Project number: 2015-013
Project Status:
Completed
Budget expenditure: $304,607.83
Principal Investigator: Natalie A. Dowling
Organisation: CSIRO Oceans and Atmosphere Hobart
Project start/end date: 14 Apr 2016 - 14 Oct 2018
Contact:
FRDC

Need

The triple-bottom-line (TBL) of environmental/ecological, economic and social management objectives is important for stock sustainability, supporting environment health, resource access, certainty, export approvals and public confidence. However, it has yet to be operationalised within a harvest strategy context.

A harvest strategy (HS) framework specifies pre-determined management actions in a fishery to achieve management objectives via monitoring, assessment and decision rules. As opposed to a broader management strategy or procedure, HSs focus on controlling exploitation rates for relevant species.

To address the TBL requires

a) understanding the impact of environmental (bycatch, habitat, broader), economic and social aspects on a fishery,
b) elicitation of objectives and an understanding of the trade-offs between these,
d) assessment methods that may be applied within a HS.

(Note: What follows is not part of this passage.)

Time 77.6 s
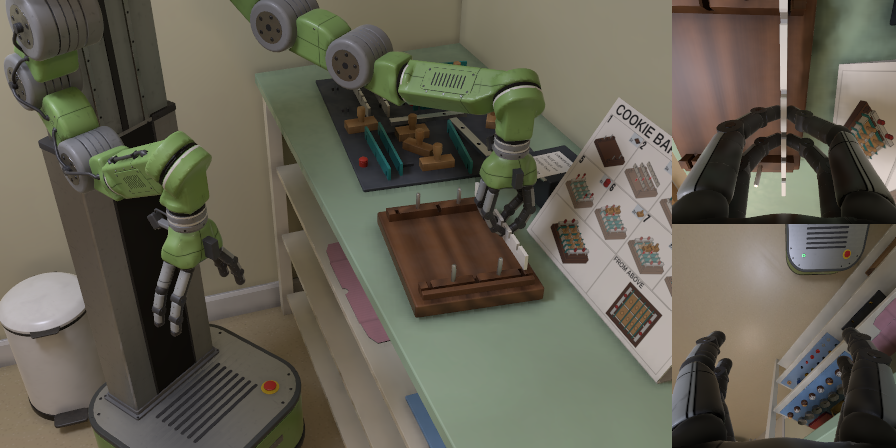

The National HS Guidelines (FRDC 2010/061) state the importance of establishing operational TBL objectives. The National Strategy for Ecologically Sustainable Development stipulates that these objectives must be considered simultaneously, with none predominating. Queensland fishery management in the Great Barrier Reef Region aims to simultaneously achieve the objectives of the Fisheries Act (Qld) and the GBRMP Act (that permits ecologically sustainable use provided it is consistent with the main object of long-term environmental protection). Thus, addressing the TBL in a HS context is paramount for Queensland GBR fisheries.

The National HS Guidelines recommended the development of case studies to test their practical application, with priority assigned to multi-sector (e.g. commercial and recreational) fisheries that are directly confronted with TBL objectives (noting their mixed data quality and quantity). FRDC 2010/040 developed and tested social objectives for fisheries management but emphasised the outstanding need to integrate social objectives/indicators within HS frameworks.

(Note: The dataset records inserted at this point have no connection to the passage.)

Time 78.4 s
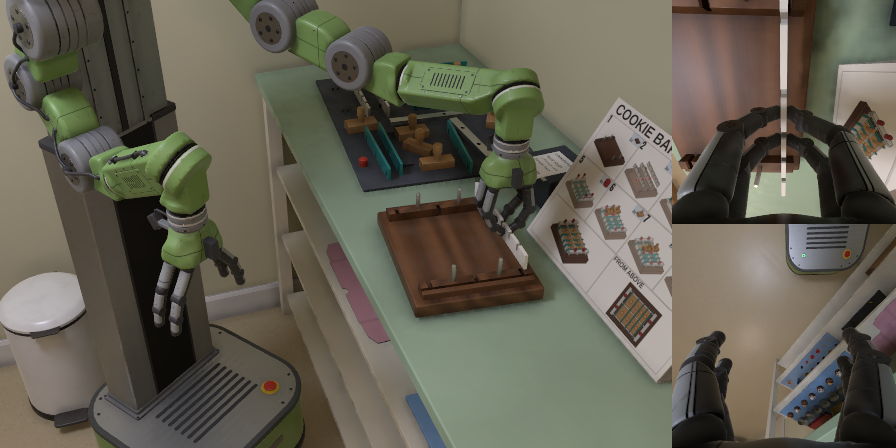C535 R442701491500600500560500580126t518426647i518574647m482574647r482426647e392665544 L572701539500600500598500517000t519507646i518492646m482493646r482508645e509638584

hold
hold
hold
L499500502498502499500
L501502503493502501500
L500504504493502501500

Queensland multi-sector GBR fisheries provide an ideal starting point to develop and recommend TBL HSs, and one that is timely given the current review of Queensland fisheries management.

Objectives

1. To undertake a review of (existing work around) multi-objective management systems and associated assessment approaches (Phase 1)
2. To compile an inventory (incorporating existing work, and particularly that of 2013/204) of current environmental, economic and social objectives and consider how to translate such conceptual management objectives to operational objectives for multi-sector fisheries. (Phase 1)
3. To develop a theoretical framework (incorporating existing) methods and approaches with which to evaluate trade-offs between, and/or priorities for, environmental, economic and social objectives (Phase 1)
4. KEY OBJECTIVE: to develop a general Methodology for harvest strategy development against the triple-bottom-line for multi-sector fisheries (Phase 1)
5. To finalise the choice of Queensland state-based multi-sector case study fishery (Phase 1)
6. KEY OBJECTIVE: to develop and recommend (but NOT to formally implement and/or operationalize) a triple bottom line harvest strategy framework for a Queensland multi-sector case study fishery (Phase 2)

Final report

ISBN: 978-1-925994-15-5
Authors: Natalie Dowling Catherine Dichmont Sean Pascoe Toni Cannard George Leigh Rachel Pears Tom Roberts Sian Breen
Final Report • 2020-10-16 • 5.57 MB
2015-013-DLD.pdf

Summary

Based on the results of a comprehensive literature review and the collective expertise of the project team, we developed two alternative approaches with which to evaluate trade-offs between triple bottom line objectives and stakeholder preferences: a semi-quantitative multi-criteria decision analysis framework, and a quantitative simulation model approach.